Terrified Nigerian farming communities flee after school raids

Aduke Balogun witnessed a masked soldier advance toward her children’s school in southwest Nigeria just before gunfire tore through the quiet morning.

In the ensuing panic, her youngest daughter escaped, but her eight-year-old child was captured alongside dozens of other students.

Heavily armed gunmen successfully abducted more than thirty children and a teacher, dragging them into the dense bush near Yawota.

The devastating May 15 raid simultaneously struck three regional schools, shatteringly ending the area’s long-standing reputation for relative safety.

This unprecedented assault signals a dangerous geographic expansion of Nigeria’s systemic kidnapping crisis into the previously secure southwestern states.

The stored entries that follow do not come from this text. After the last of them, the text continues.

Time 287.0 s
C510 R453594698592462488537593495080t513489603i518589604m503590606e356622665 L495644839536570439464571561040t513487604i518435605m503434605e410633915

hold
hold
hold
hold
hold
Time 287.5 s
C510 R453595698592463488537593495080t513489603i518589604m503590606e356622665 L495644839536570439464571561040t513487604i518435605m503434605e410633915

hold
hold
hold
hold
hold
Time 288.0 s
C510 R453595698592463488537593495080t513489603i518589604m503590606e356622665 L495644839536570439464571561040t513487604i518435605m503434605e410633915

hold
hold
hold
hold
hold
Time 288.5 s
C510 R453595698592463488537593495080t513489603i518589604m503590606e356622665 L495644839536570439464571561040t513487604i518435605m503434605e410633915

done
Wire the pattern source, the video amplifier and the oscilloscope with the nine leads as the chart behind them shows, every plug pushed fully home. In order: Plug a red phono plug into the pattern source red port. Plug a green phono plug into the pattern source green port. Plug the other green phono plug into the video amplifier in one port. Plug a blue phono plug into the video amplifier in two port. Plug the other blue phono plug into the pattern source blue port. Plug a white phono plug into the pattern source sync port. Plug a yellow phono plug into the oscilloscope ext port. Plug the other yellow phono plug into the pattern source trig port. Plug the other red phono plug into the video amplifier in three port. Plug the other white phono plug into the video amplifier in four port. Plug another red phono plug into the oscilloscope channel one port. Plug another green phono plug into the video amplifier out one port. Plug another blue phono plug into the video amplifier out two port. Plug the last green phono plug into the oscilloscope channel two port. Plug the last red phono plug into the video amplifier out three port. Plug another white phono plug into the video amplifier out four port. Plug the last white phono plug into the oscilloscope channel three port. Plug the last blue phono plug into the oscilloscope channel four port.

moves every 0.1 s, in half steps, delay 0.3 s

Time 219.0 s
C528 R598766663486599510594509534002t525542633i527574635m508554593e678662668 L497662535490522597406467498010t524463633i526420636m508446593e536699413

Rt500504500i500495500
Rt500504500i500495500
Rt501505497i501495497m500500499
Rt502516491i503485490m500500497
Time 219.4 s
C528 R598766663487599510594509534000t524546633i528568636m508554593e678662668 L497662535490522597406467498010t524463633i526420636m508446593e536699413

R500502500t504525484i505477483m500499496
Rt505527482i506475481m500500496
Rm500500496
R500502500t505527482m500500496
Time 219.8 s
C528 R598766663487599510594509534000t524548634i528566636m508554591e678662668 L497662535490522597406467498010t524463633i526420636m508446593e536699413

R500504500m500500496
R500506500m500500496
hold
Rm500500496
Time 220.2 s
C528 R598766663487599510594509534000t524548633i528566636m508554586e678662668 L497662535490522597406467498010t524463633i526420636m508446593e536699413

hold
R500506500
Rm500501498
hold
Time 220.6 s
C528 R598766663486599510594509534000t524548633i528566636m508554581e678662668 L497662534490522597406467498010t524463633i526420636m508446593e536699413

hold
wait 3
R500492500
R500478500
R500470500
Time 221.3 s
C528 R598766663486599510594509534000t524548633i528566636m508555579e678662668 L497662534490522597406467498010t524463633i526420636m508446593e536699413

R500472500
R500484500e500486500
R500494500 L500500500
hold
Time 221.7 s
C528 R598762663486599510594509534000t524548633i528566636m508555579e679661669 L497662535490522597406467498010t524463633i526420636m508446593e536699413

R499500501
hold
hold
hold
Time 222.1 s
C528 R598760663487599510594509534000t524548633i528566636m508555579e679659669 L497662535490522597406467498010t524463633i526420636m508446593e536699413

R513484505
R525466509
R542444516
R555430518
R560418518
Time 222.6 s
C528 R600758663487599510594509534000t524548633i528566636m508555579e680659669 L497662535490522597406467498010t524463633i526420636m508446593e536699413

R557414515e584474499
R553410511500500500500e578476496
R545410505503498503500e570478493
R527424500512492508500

At a neighboring school, an armed assailant shot and killed a defenseless teacher attempting to escape through a window.

Another raid yielded the abduction of thirteen additional victims, while unverified videos online allegedly depicted a hostage being brutally executed.

Terrified farming communities are actively abandoning the region due to the compounding absence of vital mobile communications and police protection.

The wave of mass abductions intensifies political pressure on President Bola Tinubu as national elections loom on the horizon.

While the military blames Islamist militants, local authorities have arrested eight suspects linked to the complex ongoing ransom negotiations.